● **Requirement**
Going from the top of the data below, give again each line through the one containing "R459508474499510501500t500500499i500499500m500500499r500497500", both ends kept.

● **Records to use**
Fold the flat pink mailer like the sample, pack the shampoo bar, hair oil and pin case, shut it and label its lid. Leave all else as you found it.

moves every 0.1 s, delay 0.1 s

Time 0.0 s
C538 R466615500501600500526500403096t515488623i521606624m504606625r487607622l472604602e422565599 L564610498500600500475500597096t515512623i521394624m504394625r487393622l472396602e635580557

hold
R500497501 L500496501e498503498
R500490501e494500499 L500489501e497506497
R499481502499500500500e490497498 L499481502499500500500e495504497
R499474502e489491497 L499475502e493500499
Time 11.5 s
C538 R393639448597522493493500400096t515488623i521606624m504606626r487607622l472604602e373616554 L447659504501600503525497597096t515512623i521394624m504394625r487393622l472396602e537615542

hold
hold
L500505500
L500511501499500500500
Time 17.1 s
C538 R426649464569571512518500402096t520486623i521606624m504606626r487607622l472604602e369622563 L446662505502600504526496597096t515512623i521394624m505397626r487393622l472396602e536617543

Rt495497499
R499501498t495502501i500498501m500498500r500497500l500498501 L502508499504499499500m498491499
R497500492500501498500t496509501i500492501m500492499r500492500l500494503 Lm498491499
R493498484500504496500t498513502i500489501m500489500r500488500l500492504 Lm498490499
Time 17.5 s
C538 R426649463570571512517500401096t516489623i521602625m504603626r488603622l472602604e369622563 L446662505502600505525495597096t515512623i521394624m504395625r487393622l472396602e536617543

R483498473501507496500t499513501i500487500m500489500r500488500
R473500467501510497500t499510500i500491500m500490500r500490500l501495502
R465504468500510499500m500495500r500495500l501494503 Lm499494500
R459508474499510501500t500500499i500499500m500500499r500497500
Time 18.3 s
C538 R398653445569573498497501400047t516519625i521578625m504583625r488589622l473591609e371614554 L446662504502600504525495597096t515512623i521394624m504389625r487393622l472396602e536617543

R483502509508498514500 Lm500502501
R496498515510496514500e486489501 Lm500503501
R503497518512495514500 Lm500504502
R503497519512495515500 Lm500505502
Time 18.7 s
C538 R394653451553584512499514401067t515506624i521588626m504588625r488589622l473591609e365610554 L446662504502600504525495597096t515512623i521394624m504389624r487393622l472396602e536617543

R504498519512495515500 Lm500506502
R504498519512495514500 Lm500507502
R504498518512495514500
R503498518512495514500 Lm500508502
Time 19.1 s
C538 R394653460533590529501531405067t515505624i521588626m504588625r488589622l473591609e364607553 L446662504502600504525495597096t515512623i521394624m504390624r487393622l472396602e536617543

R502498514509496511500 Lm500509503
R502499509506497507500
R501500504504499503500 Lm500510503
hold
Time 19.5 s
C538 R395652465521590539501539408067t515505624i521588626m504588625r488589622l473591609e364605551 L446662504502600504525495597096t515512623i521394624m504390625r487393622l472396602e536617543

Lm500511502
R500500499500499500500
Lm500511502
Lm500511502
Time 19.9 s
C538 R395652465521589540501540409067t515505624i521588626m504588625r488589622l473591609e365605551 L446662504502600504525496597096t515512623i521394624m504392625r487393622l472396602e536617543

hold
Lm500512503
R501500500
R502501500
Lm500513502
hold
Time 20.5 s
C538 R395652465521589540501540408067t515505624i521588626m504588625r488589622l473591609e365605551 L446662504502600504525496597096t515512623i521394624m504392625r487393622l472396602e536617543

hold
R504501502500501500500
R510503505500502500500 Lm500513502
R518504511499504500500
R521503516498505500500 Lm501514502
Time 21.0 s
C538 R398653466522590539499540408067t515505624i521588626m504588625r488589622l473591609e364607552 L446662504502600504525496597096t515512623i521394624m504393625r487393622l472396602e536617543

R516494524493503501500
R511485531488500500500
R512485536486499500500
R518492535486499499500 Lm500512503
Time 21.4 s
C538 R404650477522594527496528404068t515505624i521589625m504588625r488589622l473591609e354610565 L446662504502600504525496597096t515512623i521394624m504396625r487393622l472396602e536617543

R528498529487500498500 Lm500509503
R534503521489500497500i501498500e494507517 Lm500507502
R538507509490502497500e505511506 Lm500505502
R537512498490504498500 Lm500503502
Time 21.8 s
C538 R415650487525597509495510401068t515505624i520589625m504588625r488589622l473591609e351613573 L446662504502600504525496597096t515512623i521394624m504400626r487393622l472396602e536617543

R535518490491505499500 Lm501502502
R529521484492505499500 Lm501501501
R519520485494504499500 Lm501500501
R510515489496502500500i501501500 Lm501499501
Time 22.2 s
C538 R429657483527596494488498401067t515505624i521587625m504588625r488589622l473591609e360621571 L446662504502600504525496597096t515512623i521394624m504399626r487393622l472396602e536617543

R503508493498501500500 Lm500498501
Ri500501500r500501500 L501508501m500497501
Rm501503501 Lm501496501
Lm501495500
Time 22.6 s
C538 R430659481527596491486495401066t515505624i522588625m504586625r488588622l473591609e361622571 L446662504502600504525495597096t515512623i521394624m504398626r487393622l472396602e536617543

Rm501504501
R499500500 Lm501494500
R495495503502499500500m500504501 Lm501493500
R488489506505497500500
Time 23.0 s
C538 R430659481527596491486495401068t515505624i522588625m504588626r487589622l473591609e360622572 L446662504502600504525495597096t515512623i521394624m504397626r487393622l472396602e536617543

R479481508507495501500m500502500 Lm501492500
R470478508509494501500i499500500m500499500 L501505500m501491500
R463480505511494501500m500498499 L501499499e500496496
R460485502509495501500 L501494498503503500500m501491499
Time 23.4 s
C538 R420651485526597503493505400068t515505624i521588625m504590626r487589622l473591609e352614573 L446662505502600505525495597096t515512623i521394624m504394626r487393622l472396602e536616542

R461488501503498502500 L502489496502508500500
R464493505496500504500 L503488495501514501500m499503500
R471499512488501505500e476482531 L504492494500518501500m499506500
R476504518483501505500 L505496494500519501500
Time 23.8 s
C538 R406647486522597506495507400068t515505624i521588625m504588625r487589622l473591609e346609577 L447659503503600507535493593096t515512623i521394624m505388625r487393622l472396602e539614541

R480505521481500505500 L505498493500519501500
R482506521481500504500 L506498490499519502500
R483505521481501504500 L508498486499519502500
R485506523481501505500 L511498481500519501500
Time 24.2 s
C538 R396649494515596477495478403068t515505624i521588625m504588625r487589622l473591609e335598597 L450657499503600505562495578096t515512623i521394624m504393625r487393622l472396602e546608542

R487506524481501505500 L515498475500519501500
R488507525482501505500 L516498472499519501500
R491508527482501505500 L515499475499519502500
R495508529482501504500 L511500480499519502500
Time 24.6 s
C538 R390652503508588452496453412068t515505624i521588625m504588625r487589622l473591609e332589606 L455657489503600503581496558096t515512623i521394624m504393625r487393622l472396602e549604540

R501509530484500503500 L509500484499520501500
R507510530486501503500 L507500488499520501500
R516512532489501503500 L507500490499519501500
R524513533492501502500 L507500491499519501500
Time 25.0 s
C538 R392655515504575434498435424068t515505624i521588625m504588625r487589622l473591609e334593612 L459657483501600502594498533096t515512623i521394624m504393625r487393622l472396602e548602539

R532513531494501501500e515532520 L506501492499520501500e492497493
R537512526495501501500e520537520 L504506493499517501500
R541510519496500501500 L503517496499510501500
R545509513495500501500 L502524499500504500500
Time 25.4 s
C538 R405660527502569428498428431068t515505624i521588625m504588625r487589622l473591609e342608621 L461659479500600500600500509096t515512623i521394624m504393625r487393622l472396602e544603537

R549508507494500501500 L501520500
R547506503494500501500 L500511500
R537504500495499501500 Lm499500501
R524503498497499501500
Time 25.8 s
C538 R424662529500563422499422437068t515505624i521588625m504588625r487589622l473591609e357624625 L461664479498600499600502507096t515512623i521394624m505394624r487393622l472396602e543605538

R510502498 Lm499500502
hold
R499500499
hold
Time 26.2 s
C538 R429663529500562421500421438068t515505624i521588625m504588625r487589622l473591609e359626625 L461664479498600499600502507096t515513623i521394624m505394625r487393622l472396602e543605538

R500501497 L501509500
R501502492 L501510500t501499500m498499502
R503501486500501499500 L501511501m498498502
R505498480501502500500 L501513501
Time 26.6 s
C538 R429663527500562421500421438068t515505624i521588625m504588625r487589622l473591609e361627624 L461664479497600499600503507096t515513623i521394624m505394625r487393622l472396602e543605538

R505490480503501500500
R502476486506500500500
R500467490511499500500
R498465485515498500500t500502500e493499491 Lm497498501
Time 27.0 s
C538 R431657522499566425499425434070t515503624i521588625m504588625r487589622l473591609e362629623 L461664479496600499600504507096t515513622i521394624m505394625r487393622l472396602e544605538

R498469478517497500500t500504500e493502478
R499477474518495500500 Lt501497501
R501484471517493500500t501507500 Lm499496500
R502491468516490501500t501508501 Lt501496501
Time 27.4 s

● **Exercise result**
Fold the flat pink mailer like the sample, pack the shampoo bar, hair oil and pin case, shut it and label its lid. Leave all else as you found it.

moves every 0.1 s, delay 0.1 s

Time 0.0 s
C538 R466615500501600500526500403096t515488623i521606624m504606625r487607622l472604602e422565599 L564610498500600500475500597096t515512623i521394624m504394625r487393622l472396602e635580557

hold
R500497501 L500496501e498503498
R500490501e494500499 L500489501e497506497
R499481502499500500500e490497498 L499481502499500500500e495504497
R499474502e489491497 L499475502e493500499
Time 11.5 s
C538 R393639448597522493493500400096t515488623i521606624m504606626r487607622l472604602e373616554 L447659504501600503525497597096t515512623i521394624m504394625r487393622l472396602e537615542

hold
hold
L500505500
L500511501499500500500
Time 17.1 s
C538 R426649464569571512518500402096t520486623i521606624m504606626r487607622l472604602e369622563 L446662505502600504526496597096t515512623i521394624m505397626r487393622l472396602e536617543

Rt495497499
R499501498t495502501i500498501m500498500r500497500l500498501 L502508499504499499500m498491499
R497500492500501498500t496509501i500492501m500492499r500492500l500494503 Lm498491499
R493498484500504496500t498513502i500489501m500489500r500488500l500492504 Lm498490499
Time 17.5 s
C538 R426649463570571512517500401096t516489623i521602625m504603626r488603622l472602604e369622563 L446662505502600505525495597096t515512623i521394624m504395625r487393622l472396602e536617543

R483498473501507496500t499513501i500487500m500489500r500488500
R473500467501510497500t499510500i500491500m500490500r500490500l501495502
R465504468500510499500m500495500r500495500l501494503 Lm499494500
R459508474499510501500t500500499i500499500m500500499r500497500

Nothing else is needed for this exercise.